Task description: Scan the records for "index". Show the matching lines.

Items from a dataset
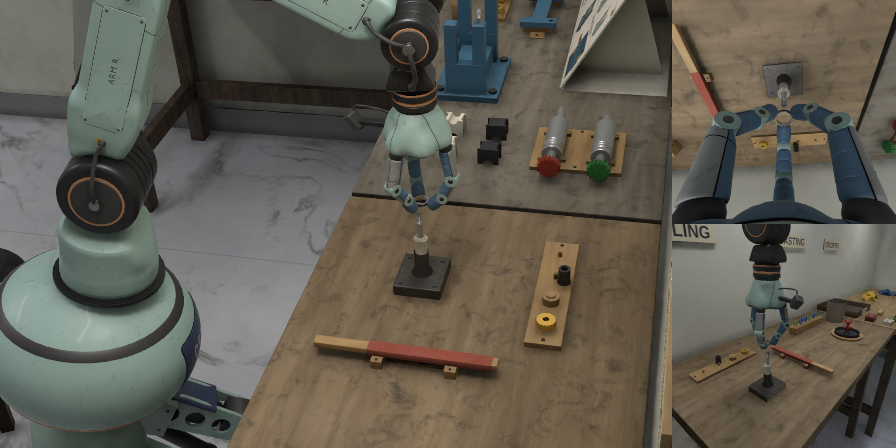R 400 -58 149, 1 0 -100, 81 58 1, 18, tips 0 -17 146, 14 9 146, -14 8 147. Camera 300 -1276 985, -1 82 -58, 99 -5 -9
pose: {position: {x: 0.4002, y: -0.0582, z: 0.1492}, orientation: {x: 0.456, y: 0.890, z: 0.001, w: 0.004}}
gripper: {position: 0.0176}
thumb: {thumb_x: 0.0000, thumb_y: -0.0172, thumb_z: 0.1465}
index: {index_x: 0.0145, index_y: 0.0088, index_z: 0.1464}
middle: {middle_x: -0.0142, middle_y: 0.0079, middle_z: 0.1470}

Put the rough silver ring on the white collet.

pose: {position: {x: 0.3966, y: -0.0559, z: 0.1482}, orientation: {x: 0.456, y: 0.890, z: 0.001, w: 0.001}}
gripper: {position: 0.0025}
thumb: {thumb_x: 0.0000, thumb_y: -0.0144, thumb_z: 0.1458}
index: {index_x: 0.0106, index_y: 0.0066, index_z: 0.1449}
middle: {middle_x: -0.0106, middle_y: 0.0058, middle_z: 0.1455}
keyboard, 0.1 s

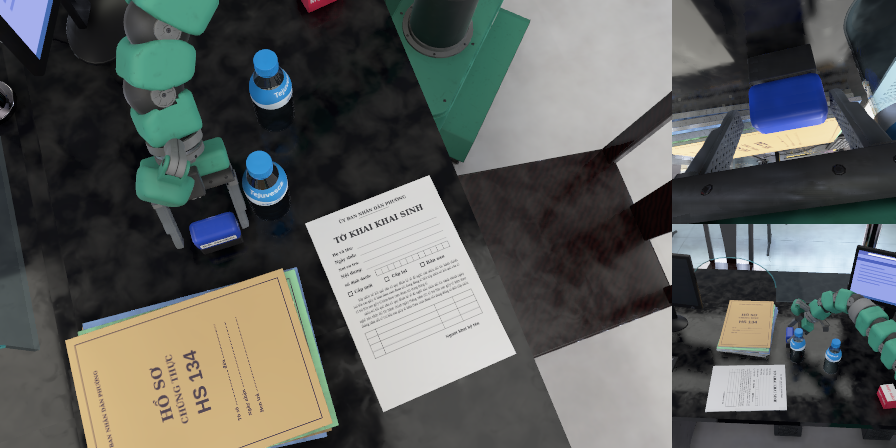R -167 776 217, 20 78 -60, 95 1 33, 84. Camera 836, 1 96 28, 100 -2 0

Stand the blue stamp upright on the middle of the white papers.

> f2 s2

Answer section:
index: {index_x: 0.0145, index_y: 0.0088, index_z: 0.1464}
index: {index_x: 0.0106, index_y: 0.0066, index_z: 0.1449}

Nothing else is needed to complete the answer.